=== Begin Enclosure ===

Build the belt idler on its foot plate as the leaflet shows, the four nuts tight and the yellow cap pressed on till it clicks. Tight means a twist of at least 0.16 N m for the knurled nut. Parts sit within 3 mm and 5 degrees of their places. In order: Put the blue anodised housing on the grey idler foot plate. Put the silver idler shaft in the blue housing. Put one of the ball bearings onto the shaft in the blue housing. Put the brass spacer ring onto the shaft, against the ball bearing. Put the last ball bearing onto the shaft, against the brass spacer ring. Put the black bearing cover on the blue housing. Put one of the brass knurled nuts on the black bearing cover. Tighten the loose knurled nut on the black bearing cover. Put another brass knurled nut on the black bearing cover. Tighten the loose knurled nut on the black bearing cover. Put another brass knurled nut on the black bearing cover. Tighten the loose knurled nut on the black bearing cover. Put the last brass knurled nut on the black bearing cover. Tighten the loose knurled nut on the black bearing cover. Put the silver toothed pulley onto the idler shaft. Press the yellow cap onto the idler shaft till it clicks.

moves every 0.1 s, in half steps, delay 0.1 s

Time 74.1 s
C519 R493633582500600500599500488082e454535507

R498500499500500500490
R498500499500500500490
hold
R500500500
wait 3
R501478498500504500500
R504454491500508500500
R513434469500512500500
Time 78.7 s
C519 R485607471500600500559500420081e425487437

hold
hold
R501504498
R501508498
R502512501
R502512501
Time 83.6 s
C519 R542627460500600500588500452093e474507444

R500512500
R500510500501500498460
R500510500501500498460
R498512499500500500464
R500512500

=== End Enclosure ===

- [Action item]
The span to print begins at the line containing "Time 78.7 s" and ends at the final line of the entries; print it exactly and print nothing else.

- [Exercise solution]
Time 78.7 s
C519 R485607471500600500559500420081e425487437

hold
hold
R501504498
R501508498
R502512501
R502512501
Time 83.6 s
C519 R542627460500600500588500452093e474507444

R500512500
R500510500501500498460
R500510500501500498460
R498512499500500500464
R500512500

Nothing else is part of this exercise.